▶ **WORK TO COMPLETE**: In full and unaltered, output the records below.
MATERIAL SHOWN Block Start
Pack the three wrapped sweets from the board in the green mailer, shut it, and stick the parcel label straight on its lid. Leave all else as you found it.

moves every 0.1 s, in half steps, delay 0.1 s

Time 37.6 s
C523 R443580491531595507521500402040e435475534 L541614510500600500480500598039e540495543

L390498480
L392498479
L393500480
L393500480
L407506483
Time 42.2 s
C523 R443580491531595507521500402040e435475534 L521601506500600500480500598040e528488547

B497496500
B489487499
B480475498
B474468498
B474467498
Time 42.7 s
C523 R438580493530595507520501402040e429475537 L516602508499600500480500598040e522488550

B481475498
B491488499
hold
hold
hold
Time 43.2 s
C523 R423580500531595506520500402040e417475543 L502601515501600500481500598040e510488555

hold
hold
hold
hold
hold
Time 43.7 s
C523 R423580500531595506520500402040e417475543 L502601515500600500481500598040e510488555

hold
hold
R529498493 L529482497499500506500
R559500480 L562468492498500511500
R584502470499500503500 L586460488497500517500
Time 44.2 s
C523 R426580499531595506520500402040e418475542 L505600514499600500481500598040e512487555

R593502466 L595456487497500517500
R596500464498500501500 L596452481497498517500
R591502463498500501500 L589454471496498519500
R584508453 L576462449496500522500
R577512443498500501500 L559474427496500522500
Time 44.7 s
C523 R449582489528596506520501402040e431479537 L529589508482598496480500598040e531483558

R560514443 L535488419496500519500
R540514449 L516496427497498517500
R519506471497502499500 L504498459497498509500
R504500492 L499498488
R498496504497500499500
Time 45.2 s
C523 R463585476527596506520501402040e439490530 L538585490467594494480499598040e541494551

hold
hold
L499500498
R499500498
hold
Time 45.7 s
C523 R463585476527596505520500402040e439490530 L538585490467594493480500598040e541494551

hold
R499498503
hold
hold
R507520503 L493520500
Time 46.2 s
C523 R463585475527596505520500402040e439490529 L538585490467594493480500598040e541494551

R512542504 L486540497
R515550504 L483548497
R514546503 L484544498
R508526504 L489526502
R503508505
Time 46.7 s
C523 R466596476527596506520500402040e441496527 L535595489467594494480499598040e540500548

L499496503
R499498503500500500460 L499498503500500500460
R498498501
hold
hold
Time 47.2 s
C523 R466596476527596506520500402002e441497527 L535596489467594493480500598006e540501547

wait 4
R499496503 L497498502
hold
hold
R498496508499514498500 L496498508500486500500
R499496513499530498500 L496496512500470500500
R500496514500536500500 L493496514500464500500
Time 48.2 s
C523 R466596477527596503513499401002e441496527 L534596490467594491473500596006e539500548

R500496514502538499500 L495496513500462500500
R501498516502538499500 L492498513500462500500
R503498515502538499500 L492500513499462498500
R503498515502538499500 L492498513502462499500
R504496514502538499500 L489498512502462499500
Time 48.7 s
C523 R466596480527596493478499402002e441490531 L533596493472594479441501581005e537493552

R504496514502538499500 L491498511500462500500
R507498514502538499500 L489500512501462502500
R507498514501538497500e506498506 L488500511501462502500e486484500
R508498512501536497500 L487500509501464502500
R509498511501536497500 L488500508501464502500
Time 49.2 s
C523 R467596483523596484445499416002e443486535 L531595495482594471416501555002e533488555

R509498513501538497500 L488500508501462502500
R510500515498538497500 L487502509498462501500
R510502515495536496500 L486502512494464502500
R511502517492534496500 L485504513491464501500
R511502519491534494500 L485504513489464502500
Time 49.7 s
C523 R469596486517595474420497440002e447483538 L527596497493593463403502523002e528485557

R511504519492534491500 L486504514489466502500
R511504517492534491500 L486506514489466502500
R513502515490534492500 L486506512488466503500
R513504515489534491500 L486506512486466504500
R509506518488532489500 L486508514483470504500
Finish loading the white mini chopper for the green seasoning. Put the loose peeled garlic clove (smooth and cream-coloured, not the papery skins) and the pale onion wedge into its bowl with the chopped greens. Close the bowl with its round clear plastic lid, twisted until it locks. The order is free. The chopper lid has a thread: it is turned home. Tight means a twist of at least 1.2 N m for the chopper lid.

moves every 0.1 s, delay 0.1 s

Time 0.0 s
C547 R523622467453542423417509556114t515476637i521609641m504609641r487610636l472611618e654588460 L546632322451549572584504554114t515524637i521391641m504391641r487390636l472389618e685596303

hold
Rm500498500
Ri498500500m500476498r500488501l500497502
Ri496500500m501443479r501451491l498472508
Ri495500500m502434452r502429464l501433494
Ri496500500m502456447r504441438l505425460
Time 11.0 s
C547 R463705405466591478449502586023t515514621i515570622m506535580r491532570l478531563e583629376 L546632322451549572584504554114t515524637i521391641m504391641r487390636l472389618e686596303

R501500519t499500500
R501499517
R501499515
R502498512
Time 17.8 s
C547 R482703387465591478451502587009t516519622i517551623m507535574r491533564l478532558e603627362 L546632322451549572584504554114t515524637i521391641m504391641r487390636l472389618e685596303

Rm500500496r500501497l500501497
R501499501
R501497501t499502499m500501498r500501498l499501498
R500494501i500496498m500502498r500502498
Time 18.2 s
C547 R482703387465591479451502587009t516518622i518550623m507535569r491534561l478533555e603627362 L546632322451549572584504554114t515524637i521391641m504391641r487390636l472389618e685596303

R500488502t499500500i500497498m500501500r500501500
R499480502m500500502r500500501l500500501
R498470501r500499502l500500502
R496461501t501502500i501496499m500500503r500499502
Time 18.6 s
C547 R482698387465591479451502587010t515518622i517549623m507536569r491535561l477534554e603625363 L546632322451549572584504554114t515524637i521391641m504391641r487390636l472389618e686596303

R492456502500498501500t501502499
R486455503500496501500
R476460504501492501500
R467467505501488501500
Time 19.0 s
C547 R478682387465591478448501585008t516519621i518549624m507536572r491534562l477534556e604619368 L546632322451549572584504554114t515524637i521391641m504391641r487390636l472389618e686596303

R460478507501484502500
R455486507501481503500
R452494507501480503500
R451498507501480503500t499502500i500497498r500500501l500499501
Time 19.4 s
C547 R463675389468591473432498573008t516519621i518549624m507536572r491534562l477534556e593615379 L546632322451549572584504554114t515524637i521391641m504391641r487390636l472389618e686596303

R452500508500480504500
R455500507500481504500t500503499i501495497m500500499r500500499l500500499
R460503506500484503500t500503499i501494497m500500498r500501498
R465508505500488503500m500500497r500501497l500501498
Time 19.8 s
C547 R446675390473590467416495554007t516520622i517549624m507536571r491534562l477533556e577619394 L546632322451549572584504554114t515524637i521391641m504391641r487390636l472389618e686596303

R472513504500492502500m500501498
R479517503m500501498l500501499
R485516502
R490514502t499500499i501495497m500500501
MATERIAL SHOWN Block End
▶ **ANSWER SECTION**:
Pack the three wrapped sweets from the board in the green mailer, shut it, and stick the parcel label straight on its lid. Leave all else as you found it.

moves every 0.1 s, in half steps, delay 0.1 s

Time 37.6 s
C523 R443580491531595507521500402040e435475534 L541614510500600500480500598039e540495543

L390498480
L392498479
L393500480
L393500480
L407506483
Time 42.2 s
C523 R443580491531595507521500402040e435475534 L521601506500600500480500598040e528488547

B497496500
B489487499
B480475498
B474468498
B474467498
Time 42.7 s
C523 R438580493530595507520501402040e429475537 L516602508499600500480500598040e522488550

B481475498
B491488499
hold
hold
hold
Time 43.2 s
C523 R423580500531595506520500402040e417475543 L502601515501600500481500598040e510488555

hold
hold
hold
hold
hold
Time 43.7 s
C523 R423580500531595506520500402040e417475543 L502601515500600500481500598040e510488555

hold
hold
R529498493 L529482497499500506500
R559500480 L562468492498500511500
R584502470499500503500 L586460488497500517500
Time 44.2 s
C523 R426580499531595506520500402040e418475542 L505600514499600500481500598040e512487555

R593502466 L595456487497500517500
R596500464498500501500 L596452481497498517500
R591502463498500501500 L589454471496498519500
R584508453 L576462449496500522500
R577512443498500501500 L559474427496500522500
Time 44.7 s
C523 R449582489528596506520501402040e431479537 L529589508482598496480500598040e531483558

R560514443 L535488419496500519500
R540514449 L516496427497498517500
R519506471497502499500 L504498459497498509500
R504500492 L499498488
R498496504497500499500
Time 45.2 s
C523 R463585476527596506520501402040e439490530 L538585490467594494480499598040e541494551

hold
hold
L499500498
R499500498
hold
Time 45.7 s
C523 R463585476527596505520500402040e439490530 L538585490467594493480500598040e541494551

hold
R499498503
hold
hold
R507520503 L493520500
Time 46.2 s
C523 R463585475527596505520500402040e439490529 L538585490467594493480500598040e541494551

R512542504 L486540497
R515550504 L483548497
R514546503 L484544498
R508526504 L489526502
R503508505
Time 46.7 s
C523 R466596476527596506520500402040e441496527 L535595489467594494480499598040e540500548

L499496503
R499498503500500500460 L499498503500500500460
R498498501
hold
hold
Time 47.2 s
C523 R466596476527596506520500402002e441497527 L535596489467594493480500598006e540501547

wait 4
R499496503 L497498502
hold
hold
R498496508499514498500 L496498508500486500500
R499496513499530498500 L496496512500470500500
R500496514500536500500 L493496514500464500500
Time 48.2 s
C523 R466596477527596503513499401002e441496527 L534596490467594491473500596006e539500548

R500496514502538499500 L495496513500462500500
R501498516502538499500 L492498513500462500500
R503498515502538499500 L492500513499462498500
R503498515502538499500 L492498513502462499500
R504496514502538499500 L489498512502462499500
Time 48.7 s
C523 R466596480527596493478499402002e441490531 L533596493472594479441501581005e537493552

R504496514502538499500 L491498511500462500500
R507498514502538499500 L489500512501462502500
R507498514501538497500e506498506 L488500511501462502500e486484500
R508498512501536497500 L487500509501464502500
R509498511501536497500 L488500508501464502500
Time 49.2 s
C523 R467596483523596484445499416002e443486535 L531595495482594471416501555002e533488555

R509498513501538497500 L488500508501462502500
R510500515498538497500 L487502509498462501500
R510502515495536496500 L486502512494464502500
R511502517492534496500 L485504513491464501500
R511502519491534494500 L485504513489464502500
Time 49.7 s
C523 R469596486517595474420497440002e447483538 L527596497493593463403502523002e528485557

R511504519492534491500 L486504514489466502500
R511504517492534491500 L486506514489466502500
R513502515490534492500 L486506512488466503500
R513504515489534491500 L486506512486466504500
R509506518488532489500 L486508514483470504500
Finish loading the white mini chopper for the green seasoning. Put the loose peeled garlic clove (smooth and cream-coloured, not the papery skins) and the pale onion wedge into its bowl with the chopped greens. Close the bowl with its round clear plastic lid, twisted until it locks. The order is free. The chopper lid has a thread: it is turned home. Tight means a twist of at least 1.2 N m for the chopper lid.

moves every 0.1 s, delay 0.1 s

Time 0.0 s
C547 R523622467453542423417509556114t515476637i521609641m504609641r487610636l472611618e654588460 L546632322451549572584504554114t515524637i521391641m504391641r487390636l472389618e685596303

hold
Rm500498500
Ri498500500m500476498r500488501l500497502
Ri496500500m501443479r501451491l498472508
Ri495500500m502434452r502429464l501433494
Ri496500500m502456447r504441438l505425460
Time 11.0 s
C547 R463705405466591478449502586023t515514621i515570622m506535580r491532570l478531563e583629376 L546632322451549572584504554114t515524637i521391641m504391641r487390636l472389618e686596303

R501500519t499500500
R501499517
R501499515
R502498512
Time 17.8 s
C547 R482703387465591478451502587009t516519622i517551623m507535574r491533564l478532558e603627362 L546632322451549572584504554114t515524637i521391641m504391641r487390636l472389618e685596303

Rm500500496r500501497l500501497
R501499501
R501497501t499502499m500501498r500501498l499501498
R500494501i500496498m500502498r500502498
Time 18.2 s
C547 R482703387465591479451502587009t516518622i518550623m507535569r491534561l478533555e603627362 L546632322451549572584504554114t515524637i521391641m504391641r487390636l472389618e685596303

R500488502t499500500i500497498m500501500r500501500
R499480502m500500502r500500501l500500501
R498470501r500499502l500500502
R496461501t501502500i501496499m500500503r500499502
Time 18.6 s
C547 R482698387465591479451502587010t515518622i517549623m507536569r491535561l477534554e603625363 L546632322451549572584504554114t515524637i521391641m504391641r487390636l472389618e686596303

R492456502500498501500t501502499
R486455503500496501500
R476460504501492501500
R467467505501488501500
Time 19.0 s
C547 R478682387465591478448501585008t516519621i518549624m507536572r491534562l477534556e604619368 L546632322451549572584504554114t515524637i521391641m504391641r487390636l472389618e686596303

R460478507501484502500
R455486507501481503500
R452494507501480503500
R451498507501480503500t499502500i500497498r500500501l500499501
Time 19.4 s
C547 R463675389468591473432498573008t516519621i518549624m507536572r491534562l477534556e593615379 L546632322451549572584504554114t515524637i521391641m504391641r487390636l472389618e686596303

R452500508500480504500
R455500507500481504500t500503499i501495497m500500499r500500499l500500499
R460503506500484503500t500503499i501494497m500500498r500501498
R465508505500488503500m500500497r500501497l500501498
Time 19.8 s
C547 R446675390473590467416495554007t516520622i517549624m507536571r491534562l477533556e577619394 L546632322451549572584504554114t515524637i521391641m504391641r487390636l472389618e686596303

R472513504500492502500m500501498
R479517503m500501498l500501499
R485516502
R490514502t499500499i501495497m500500501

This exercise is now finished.